I thank my fellow member of the Defence Committee for giving way. Like him, I believe that it is a particular privilege to serve on that Committee. Can he confirm that the decision by the permanent under-secretary at the NIO not to attend the Veterans Board was discussed at our Committee only today and that, to put it mildly, we took a rather dim view of his view?
That is indeed correct. I am grateful to my right hon. Friend for his intervention, although it was not the permanent under-secretary at the Northern Ireland Office but the head of the civil service in Northern Ireland. Where the issue arises, the Northern Ireland Office does attend, but it has no involvement in the issues that matter most.
I want to put on record my disappointment yet again with the contribution from the shadow Secretary of State, the hon.
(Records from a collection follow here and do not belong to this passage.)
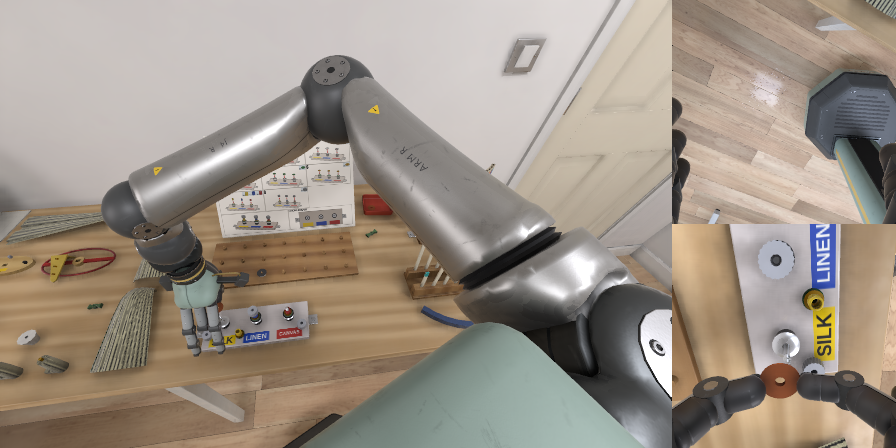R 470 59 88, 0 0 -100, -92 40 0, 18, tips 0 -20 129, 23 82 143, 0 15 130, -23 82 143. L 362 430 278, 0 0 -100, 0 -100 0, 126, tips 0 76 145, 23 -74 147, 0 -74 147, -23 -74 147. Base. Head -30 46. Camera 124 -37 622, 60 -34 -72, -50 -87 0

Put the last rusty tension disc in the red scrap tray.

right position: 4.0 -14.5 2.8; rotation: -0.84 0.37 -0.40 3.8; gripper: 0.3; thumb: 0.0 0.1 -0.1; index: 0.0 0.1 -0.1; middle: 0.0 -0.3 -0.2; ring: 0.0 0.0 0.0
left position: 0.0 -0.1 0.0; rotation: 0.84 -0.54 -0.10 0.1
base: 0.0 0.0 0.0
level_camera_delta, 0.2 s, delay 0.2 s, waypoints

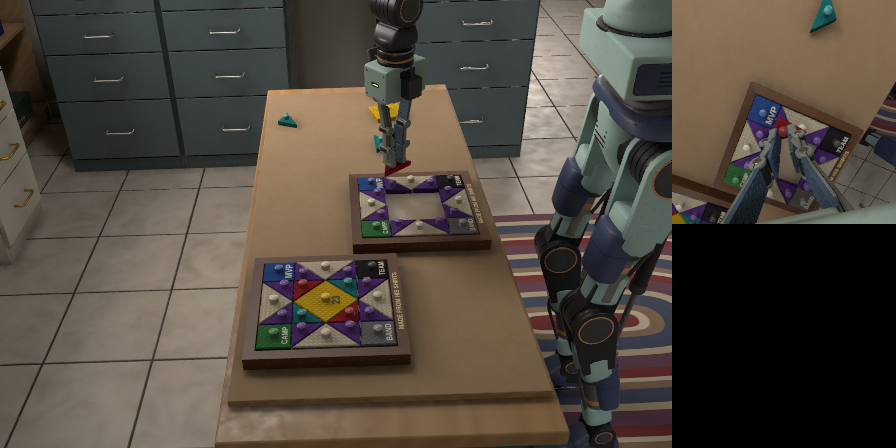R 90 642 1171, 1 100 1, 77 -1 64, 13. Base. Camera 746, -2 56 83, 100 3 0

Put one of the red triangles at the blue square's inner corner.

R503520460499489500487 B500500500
Member for Rochdale (Tony Lloyd). When considering amendment 19, he accepted that there was no moral equivalence between a terrorist and a victim, but when faced with an amendment that he could support this evening, rather than saying, “I accept there is no moral equivalence and therefore I am going to do something about it,” what was his response? He said that the victims wanted to “move on”. I think there is an opportunity for the shadow Secretary of State to reflect on that, given the comments that were made yesterday in this Chamber about the partisan nature of amendments that were considered in the earlier debate. Given Labour Members’ previous commitment always to play a constructive role when dealing with sensitive issues in Northern Ireland, they have doubled down this evening. That is hugely regrettable, and it is worthy of consideration and further reflection.
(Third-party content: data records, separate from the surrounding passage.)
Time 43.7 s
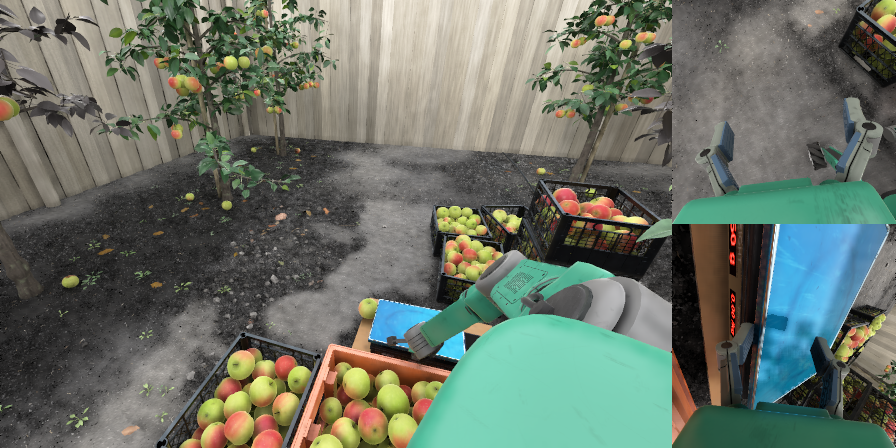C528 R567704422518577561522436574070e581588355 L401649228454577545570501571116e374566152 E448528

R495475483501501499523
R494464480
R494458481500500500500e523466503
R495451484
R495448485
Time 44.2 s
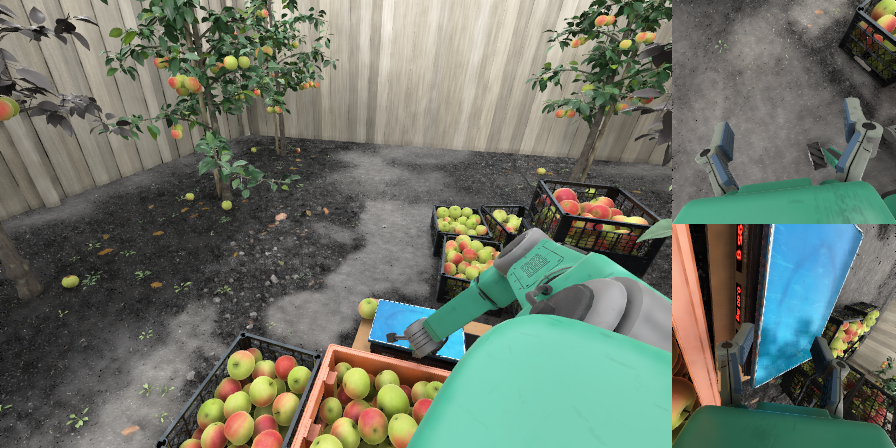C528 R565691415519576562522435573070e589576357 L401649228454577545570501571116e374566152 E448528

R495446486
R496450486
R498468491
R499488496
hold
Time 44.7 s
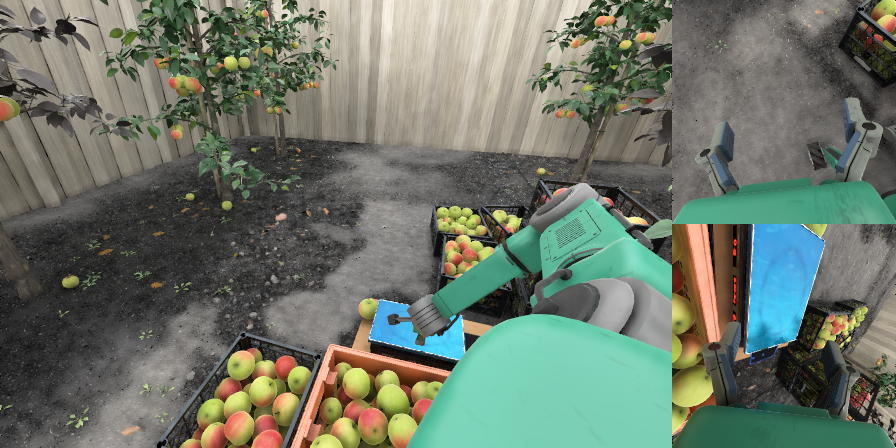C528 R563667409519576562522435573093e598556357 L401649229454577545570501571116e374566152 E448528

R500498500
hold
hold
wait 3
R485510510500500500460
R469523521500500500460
I just want to add to the point that my hon. Friend is making. We have heard a lot from Opposition Front Benchers today about rights and about the need to ensure that Northern Ireland citizens are treated the same as citizens in the rest of the UK when it comes to rights, yet surely we in this House all agree that veterans of our armed forces have the right not to be disadvantaged by virtue of their service. Opposition Front Benchers are not prepared to do anything to address the fact that veterans in Northern Ireland are disadvantaged by virtue of their service. They have to go to the end of the queue when they leave service, and that is not right. That is not what the military covenant says, and the Opposition should reflect on that and do something about the rights of veterans in Northern Ireland.
I agree with my right hon. Friend, although in fairness, the comments that we were talking about attached to the amendment on victims definition, and the shadow Secretary of State did indeed indicate that he would look at the report brought forward by the Government. But time moves on, and this is not a new issue. Today and yesterday, we have talked about the implementation of rights, and if something is right for armed forces personnel and veterans who live in Rochdale, it should be right for those who live in East Belfast and across Northern Ireland. I am grateful for the time that you have allowed, Dame Rosie, and I will now take my seat.
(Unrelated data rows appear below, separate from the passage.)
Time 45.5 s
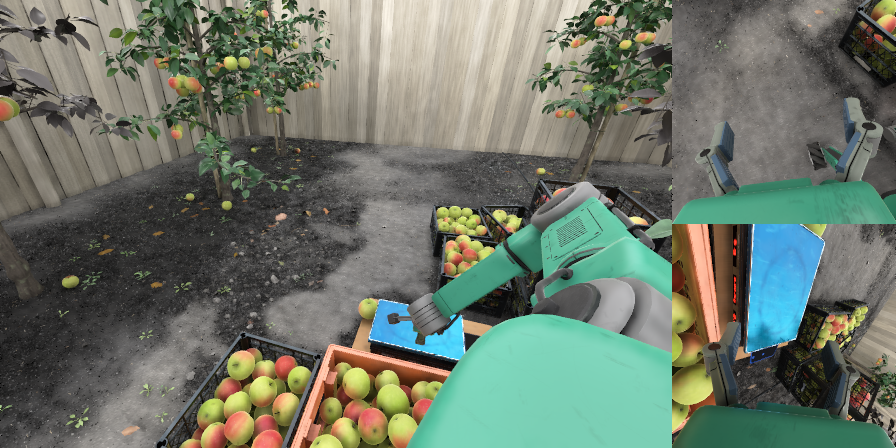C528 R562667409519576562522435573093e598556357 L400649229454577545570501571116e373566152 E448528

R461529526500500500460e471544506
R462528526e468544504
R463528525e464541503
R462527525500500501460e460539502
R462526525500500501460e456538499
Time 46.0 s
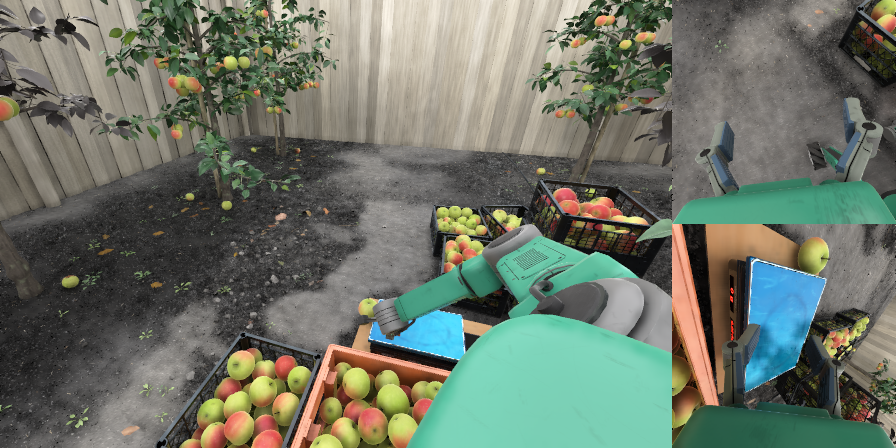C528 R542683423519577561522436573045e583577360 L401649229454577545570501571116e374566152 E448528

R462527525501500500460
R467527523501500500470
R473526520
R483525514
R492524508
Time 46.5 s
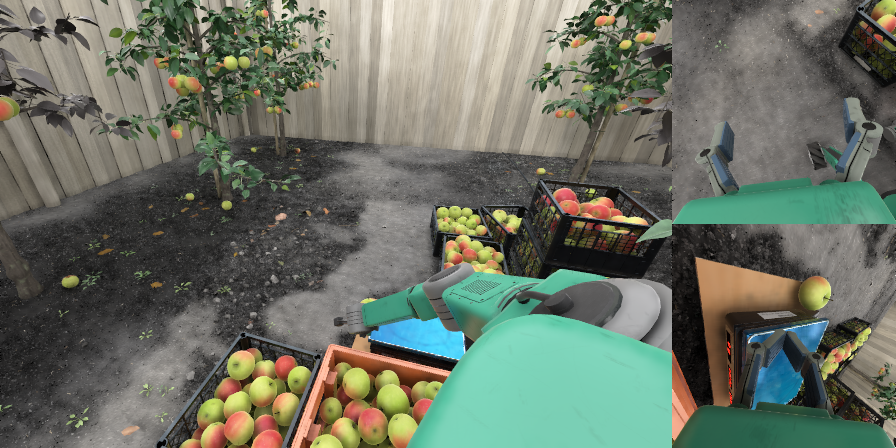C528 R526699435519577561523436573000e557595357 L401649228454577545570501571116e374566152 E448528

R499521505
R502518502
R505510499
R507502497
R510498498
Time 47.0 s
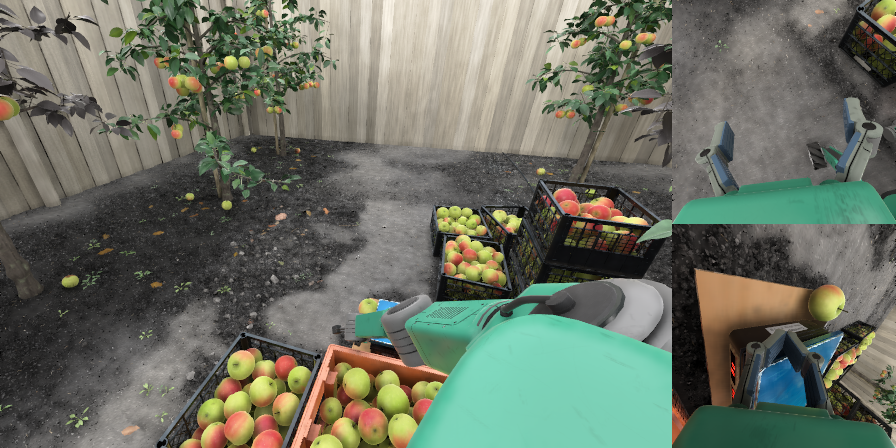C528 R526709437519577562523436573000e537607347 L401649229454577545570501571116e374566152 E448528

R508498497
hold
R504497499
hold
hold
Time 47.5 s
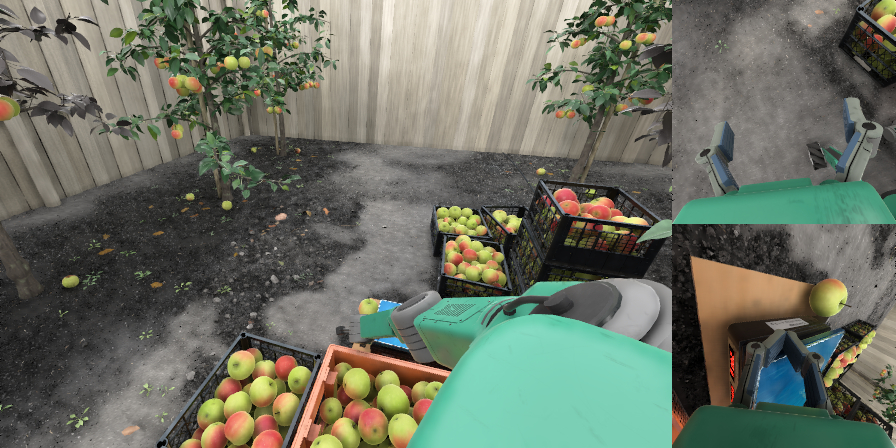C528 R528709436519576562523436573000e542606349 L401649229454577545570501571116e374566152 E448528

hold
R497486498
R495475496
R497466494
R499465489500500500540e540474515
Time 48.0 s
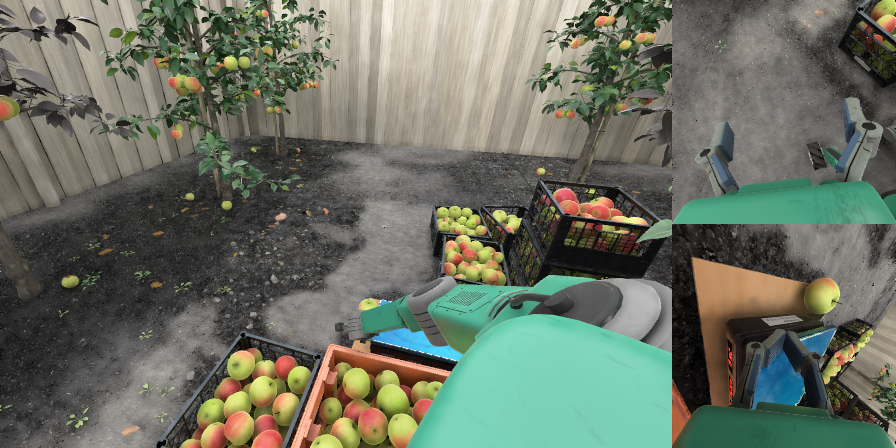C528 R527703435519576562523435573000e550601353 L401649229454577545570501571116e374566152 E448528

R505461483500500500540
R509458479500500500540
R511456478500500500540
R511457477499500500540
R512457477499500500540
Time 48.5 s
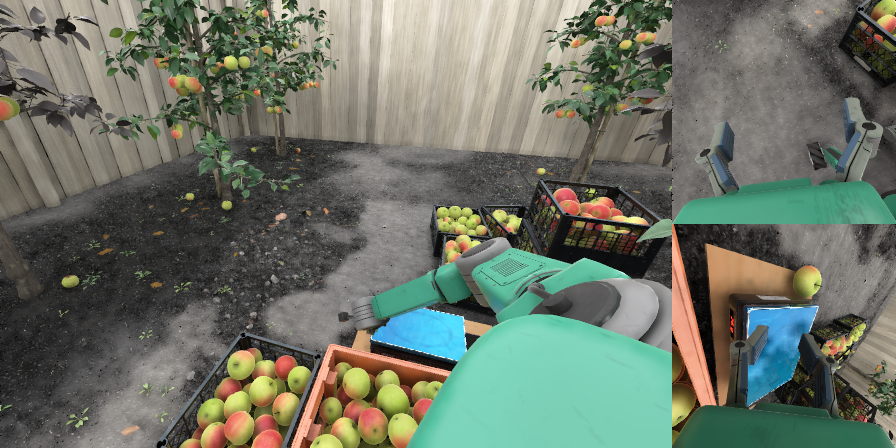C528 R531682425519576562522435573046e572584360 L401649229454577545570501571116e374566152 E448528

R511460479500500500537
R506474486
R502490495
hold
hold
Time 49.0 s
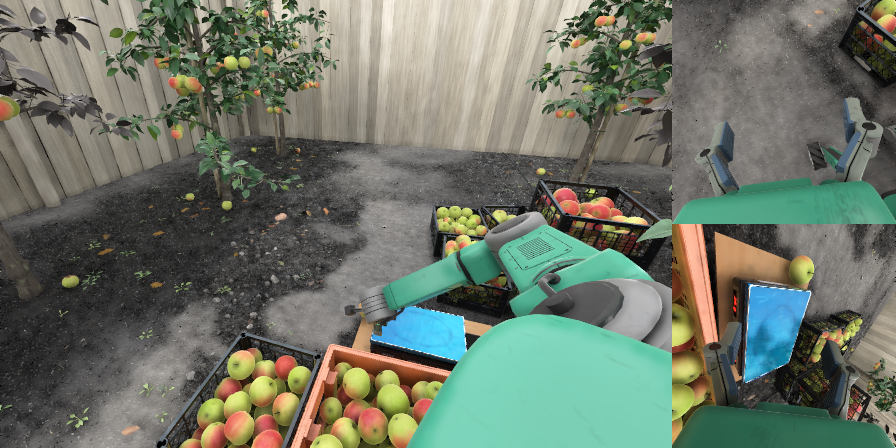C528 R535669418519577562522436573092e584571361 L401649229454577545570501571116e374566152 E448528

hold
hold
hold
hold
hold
I rise briefly to speak to amendments 21 and 22, which are in my name. In relation to the report under clause 3(1), amendment 21 would place a duty on the Secretary of State to report on the law relating to gambling and on support for those experiencing problem gambling. Amendment 22, similarly, would place a duty on the Secretary of State to report on the assistance and support offered to victims of human trafficking in Northern Ireland.